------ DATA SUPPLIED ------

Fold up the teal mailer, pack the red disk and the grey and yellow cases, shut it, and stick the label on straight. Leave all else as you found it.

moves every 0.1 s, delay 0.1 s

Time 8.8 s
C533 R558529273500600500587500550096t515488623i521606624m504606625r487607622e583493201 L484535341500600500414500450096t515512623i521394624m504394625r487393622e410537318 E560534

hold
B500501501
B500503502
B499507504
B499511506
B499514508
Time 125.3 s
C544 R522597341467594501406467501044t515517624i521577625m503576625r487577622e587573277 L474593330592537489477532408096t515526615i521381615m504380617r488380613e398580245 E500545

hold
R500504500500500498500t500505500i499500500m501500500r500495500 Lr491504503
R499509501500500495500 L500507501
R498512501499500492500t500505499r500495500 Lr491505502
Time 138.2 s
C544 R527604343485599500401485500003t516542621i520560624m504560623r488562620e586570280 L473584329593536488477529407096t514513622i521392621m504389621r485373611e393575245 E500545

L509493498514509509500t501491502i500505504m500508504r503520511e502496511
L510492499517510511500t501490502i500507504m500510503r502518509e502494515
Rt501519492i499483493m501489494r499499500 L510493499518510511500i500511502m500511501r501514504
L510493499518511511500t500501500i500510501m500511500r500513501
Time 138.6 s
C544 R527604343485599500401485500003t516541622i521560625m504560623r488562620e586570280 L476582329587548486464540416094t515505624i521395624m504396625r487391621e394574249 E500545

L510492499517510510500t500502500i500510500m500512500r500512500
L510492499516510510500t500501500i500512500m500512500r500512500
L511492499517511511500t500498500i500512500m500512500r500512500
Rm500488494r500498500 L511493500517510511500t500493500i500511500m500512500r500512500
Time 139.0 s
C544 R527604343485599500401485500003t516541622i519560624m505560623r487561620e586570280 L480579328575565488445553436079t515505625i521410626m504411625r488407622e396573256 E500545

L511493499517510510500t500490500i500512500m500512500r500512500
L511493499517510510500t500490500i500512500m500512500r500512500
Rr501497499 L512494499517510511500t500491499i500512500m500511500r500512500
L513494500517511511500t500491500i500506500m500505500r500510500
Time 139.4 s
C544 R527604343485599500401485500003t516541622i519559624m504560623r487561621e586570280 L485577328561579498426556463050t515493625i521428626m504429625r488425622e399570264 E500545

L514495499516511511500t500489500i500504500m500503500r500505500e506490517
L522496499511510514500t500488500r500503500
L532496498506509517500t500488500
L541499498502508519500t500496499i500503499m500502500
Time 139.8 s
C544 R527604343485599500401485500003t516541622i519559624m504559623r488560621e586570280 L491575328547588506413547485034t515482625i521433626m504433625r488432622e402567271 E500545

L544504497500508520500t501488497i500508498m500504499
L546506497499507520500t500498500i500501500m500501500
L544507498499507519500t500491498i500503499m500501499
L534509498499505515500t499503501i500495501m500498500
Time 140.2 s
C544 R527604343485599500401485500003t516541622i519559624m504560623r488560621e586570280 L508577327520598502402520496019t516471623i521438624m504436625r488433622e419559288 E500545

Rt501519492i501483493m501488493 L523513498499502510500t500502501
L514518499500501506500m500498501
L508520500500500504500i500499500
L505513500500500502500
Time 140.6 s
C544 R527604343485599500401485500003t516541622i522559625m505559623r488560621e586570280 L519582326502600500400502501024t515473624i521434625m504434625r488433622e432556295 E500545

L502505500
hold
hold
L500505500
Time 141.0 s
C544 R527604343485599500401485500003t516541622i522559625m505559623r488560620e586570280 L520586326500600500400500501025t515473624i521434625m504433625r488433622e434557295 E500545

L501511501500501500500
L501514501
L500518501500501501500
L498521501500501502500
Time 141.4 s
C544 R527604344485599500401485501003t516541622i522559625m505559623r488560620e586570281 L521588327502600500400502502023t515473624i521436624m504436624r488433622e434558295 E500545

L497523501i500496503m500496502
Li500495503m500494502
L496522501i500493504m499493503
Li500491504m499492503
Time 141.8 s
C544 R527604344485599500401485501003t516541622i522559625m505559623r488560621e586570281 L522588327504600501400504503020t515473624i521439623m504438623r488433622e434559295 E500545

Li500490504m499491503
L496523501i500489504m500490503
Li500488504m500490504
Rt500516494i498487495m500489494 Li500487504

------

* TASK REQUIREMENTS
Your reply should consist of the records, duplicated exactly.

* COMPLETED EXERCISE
Fold up the teal mailer, pack the red disk and the grey and yellow cases, shut it, and stick the label on straight. Leave all else as you found it.

moves every 0.1 s, delay 0.1 s

Time 8.8 s
C533 R558529273500600500587500550096t515488623i521606624m504606625r487607622e583493201 L484535341500600500414500450096t515512623i521394624m504394625r487393622e410537318 E560534

hold
B500501501
B500503502
B499507504
B499511506
B499514508
Time 125.3 s
C544 R522597341467594501406467501044t515517624i521577625m503576625r487577622e587573277 L474593330592537489477532408096t515526615i521381615m504380617r488380613e398580245 E500545

hold
R500504500500500498500t500505500i499500500m501500500r500495500 Lr491504503
R499509501500500495500 L500507501
R498512501499500492500t500505499r500495500 Lr491505502
Time 138.2 s
C544 R527604343485599500401485500003t516542621i520560624m504560623r488562620e586570280 L473584329593536488477529407096t514513622i521392621m504389621r485373611e393575245 E500545

L509493498514509509500t501491502i500505504m500508504r503520511e502496511
L510492499517510511500t501490502i500507504m500510503r502518509e502494515
Rt501519492i499483493m501489494r499499500 L510493499518510511500i500511502m500511501r501514504
L510493499518511511500t500501500i500510501m500511500r500513501
Time 138.6 s
C544 R527604343485599500401485500003t516541622i521560625m504560623r488562620e586570280 L476582329587548486464540416094t515505624i521395624m504396625r487391621e394574249 E500545

L510492499517510510500t500502500i500510500m500512500r500512500
L510492499516510510500t500501500i500512500m500512500r500512500
L511492499517511511500t500498500i500512500m500512500r500512500
Rm500488494r500498500 L511493500517510511500t500493500i500511500m500512500r500512500
Time 139.0 s
C544 R527604343485599500401485500003t516541622i519560624m505560623r487561620e586570280 L480579328575565488445553436079t515505625i521410626m504411625r488407622e396573256 E500545

L511493499517510510500t500490500i500512500m500512500r500512500
L511493499517510510500t500490500i500512500m500512500r500512500
Rr501497499 L512494499517510511500t500491499i500512500m500511500r500512500
L513494500517511511500t500491500i500506500m500505500r500510500
Time 139.4 s
C544 R527604343485599500401485500003t516541622i519559624m504560623r487561621e586570280 L485577328561579498426556463050t515493625i521428626m504429625r488425622e399570264 E500545

L514495499516511511500t500489500i500504500m500503500r500505500e506490517
L522496499511510514500t500488500r500503500
L532496498506509517500t500488500
L541499498502508519500t500496499i500503499m500502500
Time 139.8 s
C544 R527604343485599500401485500003t516541622i519559624m504559623r488560621e586570280 L491575328547588506413547485034t515482625i521433626m504433625r488432622e402567271 E500545

L544504497500508520500t501488497i500508498m500504499
L546506497499507520500t500498500i500501500m500501500
L544507498499507519500t500491498i500503499m500501499
L534509498499505515500t499503501i500495501m500498500
Time 140.2 s
C544 R527604343485599500401485500003t516541622i519559624m504560623r488560621e586570280 L508577327520598502402520496019t516471623i521438624m504436625r488433622e419559288 E500545

Rt501519492i501483493m501488493 L523513498499502510500t500502501
L514518499500501506500m500498501
L508520500500500504500i500499500
L505513500500500502500
Time 140.6 s
C544 R527604343485599500401485500003t516541622i522559625m505559623r488560621e586570280 L519582326502600500400502501024t515473624i521434625m504434625r488433622e432556295 E500545

L502505500
hold
hold
L500505500
Time 141.0 s
C544 R527604343485599500401485500003t516541622i522559625m505559623r488560620e586570280 L520586326500600500400500501025t515473624i521434625m504433625r488433622e434557295 E500545

L501511501500501500500
L501514501
L500518501500501501500
L498521501500501502500
Time 141.4 s
C544 R527604344485599500401485501003t516541622i522559625m505559623r488560620e586570281 L521588327502600500400502502023t515473624i521436624m504436624r488433622e434558295 E500545

L497523501i500496503m500496502
Li500495503m500494502
L496522501i500493504m499493503
Li500491504m499492503
Time 141.8 s
C544 R527604344485599500401485501003t516541622i522559625m505559623r488560621e586570281 L522588327504600501400504503020t515473624i521439623m504438623r488433622e434559295 E500545

Li500490504m499491503
L496523501i500489504m500490503
Li500488504m500490504
Rt500516494i498487495m500489494 Li500487504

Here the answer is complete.